Известные примеры идеи квадратного корня в анализе сложности


15

k = max{k,n/k}k=n

  • алгоритм гигантского шага baby-step для вычисления дискретного логарифма в O(n) ,
  • статический двухмерный ортогональный отсчет во времени O(n) и памяти O(n) ,
  • приоритетная очередь с EXTRACT-MIN в O(nk) и DECREASE-KEY в O(1) ,
  • раскрасить трехцветный граф O(n) цветами за полиномиальное время,

Просто назвать несколько.

Хотя такие алгоритмы часто бывают неоптимальными, их легко понять студентам и хорошо показать, что наивные границы не являются оптимальными. Кроме того, структуры данных с квадратным корнем иногда более практичны, чем их аналоги на основе бинарного дерева, из-за удобства работы с кешем (без учета методов, не обращающих внимания на кеш). Вот почему я уделяю немного внимания этой теме во время обучения.

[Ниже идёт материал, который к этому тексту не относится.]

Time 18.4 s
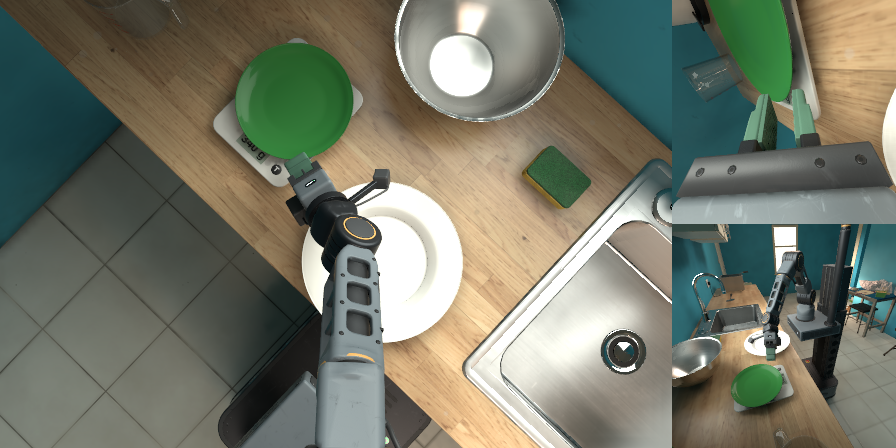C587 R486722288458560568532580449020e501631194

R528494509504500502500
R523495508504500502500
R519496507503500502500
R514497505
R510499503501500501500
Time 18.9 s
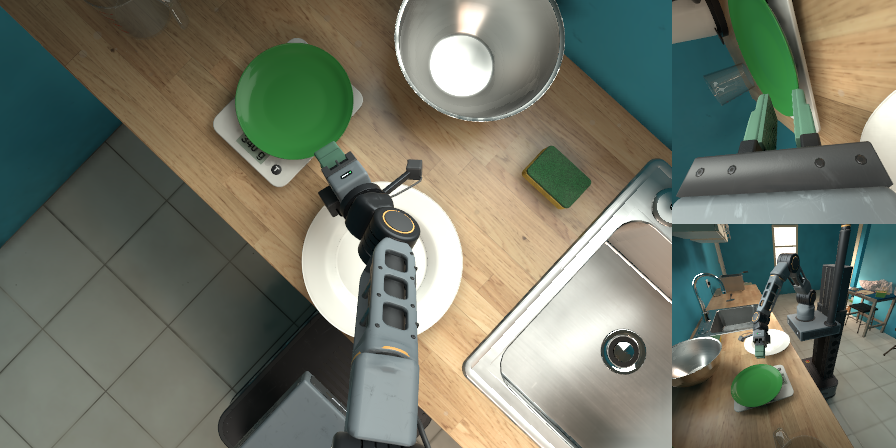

Мне интересны более характерные примеры такого рода. Поэтому я ищу любые (желательно элегантные) алгоритмы, структуры данных, протоколы связи и т. Д., Анализ которых основан на идее квадратного корня. Их асимптотика не должна быть оптимальной.


Извините, если вопрос немного расплывчатый; не стесняйтесь улучшать.
Дмитрий Кордубан

Должно ли это быть CW?
Суреш Венкат

2
@Suresh: Если правило «большой список ⇒ CW» все еще действует, то да, оно должно быть CW.
Tsuyoshi Ito


это основной трюк во всех недавних алгоритмах для моделей сокращения карт
Сашо Николов

Ответы:


10

Chazelle, Liu и Magen в статье « Сублинейные геометрические алгоритмы» (STOC 2003, SICOMP 2006) имеют несколько умных применений следующего трюка со случайной выборкой. Вариации того же трюка ранее использовались Gärtner и Welzl [ DCG 2001 ], которые ссылаются на первое издание CLR (1990).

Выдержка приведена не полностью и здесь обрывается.